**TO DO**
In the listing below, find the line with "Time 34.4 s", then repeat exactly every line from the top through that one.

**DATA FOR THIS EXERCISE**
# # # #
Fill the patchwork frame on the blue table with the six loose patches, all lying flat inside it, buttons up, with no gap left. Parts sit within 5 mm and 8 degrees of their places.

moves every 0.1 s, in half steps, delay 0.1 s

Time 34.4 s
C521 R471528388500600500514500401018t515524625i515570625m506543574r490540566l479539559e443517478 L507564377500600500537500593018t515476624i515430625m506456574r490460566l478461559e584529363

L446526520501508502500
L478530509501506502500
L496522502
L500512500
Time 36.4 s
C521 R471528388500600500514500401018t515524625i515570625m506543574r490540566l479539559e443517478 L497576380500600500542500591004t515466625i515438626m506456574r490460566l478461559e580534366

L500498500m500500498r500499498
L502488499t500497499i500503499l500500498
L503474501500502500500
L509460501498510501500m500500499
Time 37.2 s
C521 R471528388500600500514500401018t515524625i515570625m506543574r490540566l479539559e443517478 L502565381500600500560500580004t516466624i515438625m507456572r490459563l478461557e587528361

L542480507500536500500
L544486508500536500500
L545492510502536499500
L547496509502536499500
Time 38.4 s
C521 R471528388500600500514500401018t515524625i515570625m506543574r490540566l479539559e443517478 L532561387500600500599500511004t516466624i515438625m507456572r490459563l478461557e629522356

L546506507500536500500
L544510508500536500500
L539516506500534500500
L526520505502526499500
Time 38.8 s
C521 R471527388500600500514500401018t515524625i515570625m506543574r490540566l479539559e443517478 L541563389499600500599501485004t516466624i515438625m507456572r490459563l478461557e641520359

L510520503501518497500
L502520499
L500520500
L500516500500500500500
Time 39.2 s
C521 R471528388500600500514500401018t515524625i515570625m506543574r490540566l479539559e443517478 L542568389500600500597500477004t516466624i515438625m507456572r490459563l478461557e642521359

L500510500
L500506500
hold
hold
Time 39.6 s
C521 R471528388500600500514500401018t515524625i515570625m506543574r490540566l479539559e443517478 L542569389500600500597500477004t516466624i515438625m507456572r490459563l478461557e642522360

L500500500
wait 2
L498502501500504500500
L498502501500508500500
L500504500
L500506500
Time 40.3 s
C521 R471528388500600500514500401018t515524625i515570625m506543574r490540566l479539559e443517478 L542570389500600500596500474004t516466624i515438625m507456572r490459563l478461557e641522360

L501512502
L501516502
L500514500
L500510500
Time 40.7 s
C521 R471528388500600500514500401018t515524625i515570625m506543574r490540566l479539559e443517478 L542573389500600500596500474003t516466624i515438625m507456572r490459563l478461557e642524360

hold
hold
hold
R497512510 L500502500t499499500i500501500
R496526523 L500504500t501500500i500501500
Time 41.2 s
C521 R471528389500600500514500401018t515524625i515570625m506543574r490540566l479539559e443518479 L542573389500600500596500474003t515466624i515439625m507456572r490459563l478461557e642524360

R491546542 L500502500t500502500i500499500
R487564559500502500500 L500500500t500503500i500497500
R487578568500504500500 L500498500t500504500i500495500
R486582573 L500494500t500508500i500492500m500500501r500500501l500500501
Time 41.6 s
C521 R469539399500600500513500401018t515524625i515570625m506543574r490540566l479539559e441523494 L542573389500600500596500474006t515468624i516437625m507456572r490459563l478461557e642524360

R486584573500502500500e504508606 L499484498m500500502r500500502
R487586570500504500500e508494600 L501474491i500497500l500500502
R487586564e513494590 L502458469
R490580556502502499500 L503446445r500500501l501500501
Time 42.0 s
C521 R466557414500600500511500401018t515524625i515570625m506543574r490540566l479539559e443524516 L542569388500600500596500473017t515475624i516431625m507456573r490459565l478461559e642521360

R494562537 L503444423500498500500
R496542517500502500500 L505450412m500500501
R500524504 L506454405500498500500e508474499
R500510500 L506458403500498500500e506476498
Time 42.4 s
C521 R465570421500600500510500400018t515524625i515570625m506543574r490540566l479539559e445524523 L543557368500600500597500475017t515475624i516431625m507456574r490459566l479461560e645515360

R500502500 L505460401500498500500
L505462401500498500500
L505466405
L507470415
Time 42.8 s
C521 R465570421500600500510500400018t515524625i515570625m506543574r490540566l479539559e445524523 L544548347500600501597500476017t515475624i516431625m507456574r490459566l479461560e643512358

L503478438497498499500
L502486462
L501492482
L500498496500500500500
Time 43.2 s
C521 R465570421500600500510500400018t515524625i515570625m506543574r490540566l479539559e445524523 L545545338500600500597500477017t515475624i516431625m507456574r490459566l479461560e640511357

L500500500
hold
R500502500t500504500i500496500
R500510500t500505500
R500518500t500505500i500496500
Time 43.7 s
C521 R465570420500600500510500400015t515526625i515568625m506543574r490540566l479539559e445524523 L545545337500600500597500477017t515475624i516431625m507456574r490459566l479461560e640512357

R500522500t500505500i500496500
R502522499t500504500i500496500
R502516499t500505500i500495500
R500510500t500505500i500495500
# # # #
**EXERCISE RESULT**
Fill the patchwork frame on the blue table with the six loose patches, all lying flat inside it, buttons up, with no gap left. Parts sit within 5 mm and 8 degrees of their places.

moves every 0.1 s, in half steps, delay 0.1 s

Time 34.4 s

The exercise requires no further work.